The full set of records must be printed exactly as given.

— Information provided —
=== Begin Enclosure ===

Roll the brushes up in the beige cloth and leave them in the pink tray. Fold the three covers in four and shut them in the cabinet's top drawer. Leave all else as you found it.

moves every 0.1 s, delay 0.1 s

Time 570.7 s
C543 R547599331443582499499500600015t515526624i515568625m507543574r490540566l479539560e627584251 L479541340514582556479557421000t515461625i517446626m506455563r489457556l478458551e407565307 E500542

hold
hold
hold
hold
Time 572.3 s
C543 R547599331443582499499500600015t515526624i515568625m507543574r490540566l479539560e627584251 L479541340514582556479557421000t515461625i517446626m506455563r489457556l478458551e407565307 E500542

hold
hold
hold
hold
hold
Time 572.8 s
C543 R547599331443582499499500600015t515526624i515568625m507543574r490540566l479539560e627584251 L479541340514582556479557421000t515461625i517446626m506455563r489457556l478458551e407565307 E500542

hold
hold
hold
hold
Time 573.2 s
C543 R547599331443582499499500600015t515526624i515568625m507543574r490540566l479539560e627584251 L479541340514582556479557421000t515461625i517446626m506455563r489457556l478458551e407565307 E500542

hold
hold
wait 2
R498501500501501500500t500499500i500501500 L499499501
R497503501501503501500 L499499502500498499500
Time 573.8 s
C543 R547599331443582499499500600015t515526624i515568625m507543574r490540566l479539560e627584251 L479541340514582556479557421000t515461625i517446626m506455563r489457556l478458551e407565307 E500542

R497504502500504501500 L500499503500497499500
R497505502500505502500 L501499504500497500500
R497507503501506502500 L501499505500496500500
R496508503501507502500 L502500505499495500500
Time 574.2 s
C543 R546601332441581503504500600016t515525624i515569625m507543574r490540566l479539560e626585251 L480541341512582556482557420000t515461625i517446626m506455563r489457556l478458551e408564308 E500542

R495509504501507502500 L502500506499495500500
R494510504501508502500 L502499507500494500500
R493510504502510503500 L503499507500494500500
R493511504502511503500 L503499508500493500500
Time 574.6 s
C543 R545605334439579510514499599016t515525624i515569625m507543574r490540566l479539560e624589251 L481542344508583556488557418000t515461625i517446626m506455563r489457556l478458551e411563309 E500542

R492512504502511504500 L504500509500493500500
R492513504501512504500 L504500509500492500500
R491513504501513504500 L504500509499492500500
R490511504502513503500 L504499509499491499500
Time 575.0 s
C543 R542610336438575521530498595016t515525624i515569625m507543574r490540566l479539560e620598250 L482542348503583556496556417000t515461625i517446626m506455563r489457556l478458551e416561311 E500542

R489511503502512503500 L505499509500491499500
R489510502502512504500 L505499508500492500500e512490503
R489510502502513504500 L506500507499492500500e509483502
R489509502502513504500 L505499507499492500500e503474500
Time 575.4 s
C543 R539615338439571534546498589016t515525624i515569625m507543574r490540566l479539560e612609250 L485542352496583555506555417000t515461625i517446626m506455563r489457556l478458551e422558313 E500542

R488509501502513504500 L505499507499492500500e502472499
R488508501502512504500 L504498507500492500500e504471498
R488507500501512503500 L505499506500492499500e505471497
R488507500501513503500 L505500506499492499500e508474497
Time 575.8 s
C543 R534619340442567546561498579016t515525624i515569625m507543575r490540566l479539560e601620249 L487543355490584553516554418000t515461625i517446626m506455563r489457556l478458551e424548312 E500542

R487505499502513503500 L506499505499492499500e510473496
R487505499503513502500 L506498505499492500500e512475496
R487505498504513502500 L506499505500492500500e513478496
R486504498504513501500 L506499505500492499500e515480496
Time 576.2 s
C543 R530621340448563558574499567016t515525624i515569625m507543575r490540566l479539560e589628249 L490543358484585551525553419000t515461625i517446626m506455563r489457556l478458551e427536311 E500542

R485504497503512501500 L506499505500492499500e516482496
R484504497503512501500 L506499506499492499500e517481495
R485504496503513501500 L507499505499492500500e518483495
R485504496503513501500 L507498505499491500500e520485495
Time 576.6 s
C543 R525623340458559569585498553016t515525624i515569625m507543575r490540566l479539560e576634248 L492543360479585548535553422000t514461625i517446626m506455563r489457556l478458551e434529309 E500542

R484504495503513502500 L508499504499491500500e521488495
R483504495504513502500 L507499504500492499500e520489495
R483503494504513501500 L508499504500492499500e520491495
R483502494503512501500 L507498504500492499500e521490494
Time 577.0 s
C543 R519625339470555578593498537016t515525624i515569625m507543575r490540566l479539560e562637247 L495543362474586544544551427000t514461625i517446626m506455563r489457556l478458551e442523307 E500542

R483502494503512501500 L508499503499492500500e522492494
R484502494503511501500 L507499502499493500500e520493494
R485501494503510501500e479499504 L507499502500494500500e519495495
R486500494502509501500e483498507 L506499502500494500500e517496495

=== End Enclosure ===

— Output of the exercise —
Roll the brushes up in the beige cloth and leave them in the pink tray. Fold the three covers in four and shut them in the cabinet's top drawer. Leave all else as you found it.

moves every 0.1 s, delay 0.1 s

Time 570.7 s
C543 R547599331443582499499500600015t515526624i515568625m507543574r490540566l479539560e627584251 L479541340514582556479557421000t515461625i517446626m506455563r489457556l478458551e407565307 E500542

hold
hold
hold
hold
Time 572.3 s
C543 R547599331443582499499500600015t515526624i515568625m507543574r490540566l479539560e627584251 L479541340514582556479557421000t515461625i517446626m506455563r489457556l478458551e407565307 E500542

hold
hold
hold
hold
hold
Time 572.8 s
C543 R547599331443582499499500600015t515526624i515568625m507543574r490540566l479539560e627584251 L479541340514582556479557421000t515461625i517446626m506455563r489457556l478458551e407565307 E500542

hold
hold
hold
hold
Time 573.2 s
C543 R547599331443582499499500600015t515526624i515568625m507543574r490540566l479539560e627584251 L479541340514582556479557421000t515461625i517446626m506455563r489457556l478458551e407565307 E500542

hold
hold
wait 2
R498501500501501500500t500499500i500501500 L499499501
R497503501501503501500 L499499502500498499500
Time 573.8 s
C543 R547599331443582499499500600015t515526624i515568625m507543574r490540566l479539560e627584251 L479541340514582556479557421000t515461625i517446626m506455563r489457556l478458551e407565307 E500542

R497504502500504501500 L500499503500497499500
R497505502500505502500 L501499504500497500500
R497507503501506502500 L501499505500496500500
R496508503501507502500 L502500505499495500500
Time 574.2 s
C543 R546601332441581503504500600016t515525624i515569625m507543574r490540566l479539560e626585251 L480541341512582556482557420000t515461625i517446626m506455563r489457556l478458551e408564308 E500542

R495509504501507502500 L502500506499495500500
R494510504501508502500 L502499507500494500500
R493510504502510503500 L503499507500494500500
R493511504502511503500 L503499508500493500500
Time 574.6 s
C543 R545605334439579510514499599016t515525624i515569625m507543574r490540566l479539560e624589251 L481542344508583556488557418000t515461625i517446626m506455563r489457556l478458551e411563309 E500542

R492512504502511504500 L504500509500493500500
R492513504501512504500 L504500509500492500500
R491513504501513504500 L504500509499492500500
R490511504502513503500 L504499509499491499500
Time 575.0 s
C543 R542610336438575521530498595016t515525624i515569625m507543574r490540566l479539560e620598250 L482542348503583556496556417000t515461625i517446626m506455563r489457556l478458551e416561311 E500542

R489511503502512503500 L505499509500491499500
R489510502502512504500 L505499508500492500500e512490503
R489510502502513504500 L506500507499492500500e509483502
R489509502502513504500 L505499507499492500500e503474500
Time 575.4 s
C543 R539615338439571534546498589016t515525624i515569625m507543574r490540566l479539560e612609250 L485542352496583555506555417000t515461625i517446626m506455563r489457556l478458551e422558313 E500542

R488509501502513504500 L505499507499492500500e502472499
R488508501502512504500 L504498507500492500500e504471498
R488507500501512503500 L505499506500492499500e505471497
R488507500501513503500 L505500506499492499500e508474497
Time 575.8 s
C543 R534619340442567546561498579016t515525624i515569625m507543575r490540566l479539560e601620249 L487543355490584553516554418000t515461625i517446626m506455563r489457556l478458551e424548312 E500542

R487505499502513503500 L506499505499492499500e510473496
R487505499503513502500 L506498505499492500500e512475496
R487505498504513502500 L506499505500492500500e513478496
R486504498504513501500 L506499505500492499500e515480496
Time 576.2 s
C543 R530621340448563558574499567016t515525624i515569625m507543575r490540566l479539560e589628249 L490543358484585551525553419000t515461625i517446626m506455563r489457556l478458551e427536311 E500542

R485504497503512501500 L506499505500492499500e516482496
R484504497503512501500 L506499506499492499500e517481495
R485504496503513501500 L507499505499492500500e518483495
R485504496503513501500 L507498505499491500500e520485495
Time 576.6 s
C543 R525623340458559569585498553016t515525624i515569625m507543575r490540566l479539560e576634248 L492543360479585548535553422000t514461625i517446626m506455563r489457556l478458551e434529309 E500542

R484504495503513502500 L508499504499491500500e521488495
R483504495504513502500 L507499504500492499500e520489495
R483503494504513501500 L508499504500492499500e520491495
R483502494503512501500 L507498504500492499500e521490494
Time 577.0 s
C543 R519625339470555578593498537016t515525624i515569625m507543575r490540566l479539560e562637247 L495543362474586544544551427000t514461625i517446626m506455563r489457556l478458551e442523307 E500542

R483502494503512501500 L508499503499492500500e522492494
R484502494503511501500 L507499502499493500500e520493494
R485501494503510501500e479499504 L507499502500494500500e519495495
R486500494502509501500e483498507 L506499502500494500500e517496495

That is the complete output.